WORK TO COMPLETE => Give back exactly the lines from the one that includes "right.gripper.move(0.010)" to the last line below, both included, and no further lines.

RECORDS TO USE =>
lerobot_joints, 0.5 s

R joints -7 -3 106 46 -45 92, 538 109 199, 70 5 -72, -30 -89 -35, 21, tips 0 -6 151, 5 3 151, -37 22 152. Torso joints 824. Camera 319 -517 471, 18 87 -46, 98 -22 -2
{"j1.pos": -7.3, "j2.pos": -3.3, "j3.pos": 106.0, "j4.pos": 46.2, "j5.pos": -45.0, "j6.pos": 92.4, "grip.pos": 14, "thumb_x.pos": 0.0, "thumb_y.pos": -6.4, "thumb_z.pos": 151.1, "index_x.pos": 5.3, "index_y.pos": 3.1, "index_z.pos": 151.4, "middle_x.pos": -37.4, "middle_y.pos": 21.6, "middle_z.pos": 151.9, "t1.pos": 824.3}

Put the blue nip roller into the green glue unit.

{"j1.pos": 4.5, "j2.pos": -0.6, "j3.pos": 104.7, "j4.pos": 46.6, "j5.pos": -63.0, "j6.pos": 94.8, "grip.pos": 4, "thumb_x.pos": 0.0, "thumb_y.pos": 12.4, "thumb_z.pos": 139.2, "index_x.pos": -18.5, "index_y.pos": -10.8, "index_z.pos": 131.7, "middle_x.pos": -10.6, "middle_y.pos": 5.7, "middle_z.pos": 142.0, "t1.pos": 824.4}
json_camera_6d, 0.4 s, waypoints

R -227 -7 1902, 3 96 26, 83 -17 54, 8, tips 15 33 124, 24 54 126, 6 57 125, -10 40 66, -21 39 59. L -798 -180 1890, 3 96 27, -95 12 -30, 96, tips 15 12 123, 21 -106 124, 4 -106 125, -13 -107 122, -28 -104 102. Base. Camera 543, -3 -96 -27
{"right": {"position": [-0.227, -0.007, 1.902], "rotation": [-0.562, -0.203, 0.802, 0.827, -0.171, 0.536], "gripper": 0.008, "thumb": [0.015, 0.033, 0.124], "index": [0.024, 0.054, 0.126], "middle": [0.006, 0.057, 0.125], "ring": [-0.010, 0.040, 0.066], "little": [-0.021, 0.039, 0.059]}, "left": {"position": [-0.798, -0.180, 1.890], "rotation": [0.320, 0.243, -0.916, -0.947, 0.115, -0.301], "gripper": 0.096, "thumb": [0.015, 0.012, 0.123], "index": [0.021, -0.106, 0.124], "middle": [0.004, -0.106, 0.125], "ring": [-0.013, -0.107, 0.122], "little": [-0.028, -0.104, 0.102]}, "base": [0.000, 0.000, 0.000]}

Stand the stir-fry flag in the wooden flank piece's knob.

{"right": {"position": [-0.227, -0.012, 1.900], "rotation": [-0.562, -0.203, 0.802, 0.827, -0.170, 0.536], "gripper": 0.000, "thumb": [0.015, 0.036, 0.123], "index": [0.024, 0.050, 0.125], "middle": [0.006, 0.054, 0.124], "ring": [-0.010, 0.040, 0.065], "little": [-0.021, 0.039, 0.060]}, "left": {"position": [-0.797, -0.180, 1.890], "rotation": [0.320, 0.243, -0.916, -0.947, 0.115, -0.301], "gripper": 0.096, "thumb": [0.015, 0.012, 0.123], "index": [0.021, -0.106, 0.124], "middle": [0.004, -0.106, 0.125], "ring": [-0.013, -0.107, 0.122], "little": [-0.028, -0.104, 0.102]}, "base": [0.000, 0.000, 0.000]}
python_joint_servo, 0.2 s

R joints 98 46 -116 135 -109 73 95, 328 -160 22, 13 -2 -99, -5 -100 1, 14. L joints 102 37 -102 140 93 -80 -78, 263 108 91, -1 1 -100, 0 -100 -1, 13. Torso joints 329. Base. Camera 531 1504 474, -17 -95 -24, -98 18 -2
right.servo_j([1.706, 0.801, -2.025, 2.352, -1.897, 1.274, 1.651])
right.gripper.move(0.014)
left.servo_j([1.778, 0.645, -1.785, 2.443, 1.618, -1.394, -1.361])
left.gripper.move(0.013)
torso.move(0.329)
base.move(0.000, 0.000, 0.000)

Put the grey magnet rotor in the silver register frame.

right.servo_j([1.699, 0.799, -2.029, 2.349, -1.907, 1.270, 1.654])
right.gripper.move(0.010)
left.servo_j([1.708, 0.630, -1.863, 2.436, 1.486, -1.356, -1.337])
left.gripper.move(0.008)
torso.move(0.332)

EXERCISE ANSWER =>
right.gripper.move(0.010)
left.servo_j([1.708, 0.630, -1.863, 2.436, 1.486, -1.356, -1.337])
left.gripper.move(0.008)
torso.move(0.332)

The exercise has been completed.